Elle a reconnu ne pas avoir rectifié par le passé des articles de presse la qualifiant de métisse, «parce que les choses sont plus complexes que la vérité ou le mensonge à un moment donné». Quant à sa peau bronzée, Dolezal a répondu prosaïquement qu'elle «n'évitait pas le soleil».

«Ma vie a été une survie et ce que j'ai fait tout du long, y compris mon identification, a été fait pour survivre», a-t-elle ajouté de manière là encore obscure. Dans d'autres émissions sur NBC tout au long de la journée, Dolezal a affirmé qu'elle n'était «absolument pas blanche.
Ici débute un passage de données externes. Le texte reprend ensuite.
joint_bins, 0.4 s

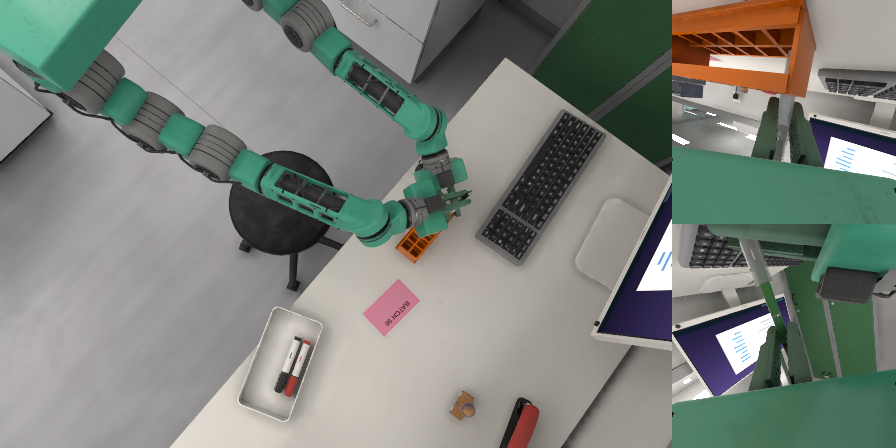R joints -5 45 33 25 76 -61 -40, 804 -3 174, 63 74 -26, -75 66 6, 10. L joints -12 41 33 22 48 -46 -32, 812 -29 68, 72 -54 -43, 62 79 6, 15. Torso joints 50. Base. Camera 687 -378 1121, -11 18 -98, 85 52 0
Rien de ce qui est blanc ne peut me décrire».

«Cette posture d'imitation finit par être irrespectueuse»

Les «gens ne me connaissent pas, ne savent pas par quoi je suis passée», a-t-elle encore ajouté en affirmant qu'il ne s'agissait pas d'une simple «crise d'identité». Depuis que ses parents Lawrence et Ruthanne Dolezal, du Montana (ouest), ont révélé la supercherie, l'histoire personnelle de la jeune femme a émergé: une adolescence dans le Mississippi (sud) où elle côtoie la culture noire, des études à la Howard University, grande université noire de la capitale, des années de militantisme dans le nord-ouest du pays.

Avec des détails troublants: une bataille pour la garde d'un de ses quatre frères noirs adoptés par ses parents, un ami noir qu'elle fait passer pour son père, jusqu'à une plainte classée sans suite pour discrimination raciale anti-blancs quand elle était étudiante -blanche- à Howard.

Ses parents ont indiqué mardi sur Fox News, après l'interview de leur fille, être «inquiets du niveau de malhonnêteté que Rachel montre». Par ailleurs, dans ce pays qui ne tolère pas le mensonge, Rachel Dolezal a rempli un formulaire de la ville de Spokane en indiquant être en partie noire, blanche et de sang indien afin d'occuper un poste de médiateur indépendant pour la police.

La ville, depuis quelques jours, enquête. La sincérité de son engagement convainquait peu mardi des sociologues experts sur les questions d'identités raciales. Plonger à ce point dans une identité noire «sape l'excellent travail qu'elle a fait» pour la cause noire, estime G. Reginald Daniel, de l'Université de Californie, «cette posture d'imitation et d'appropriation finit par être irrespectueuse».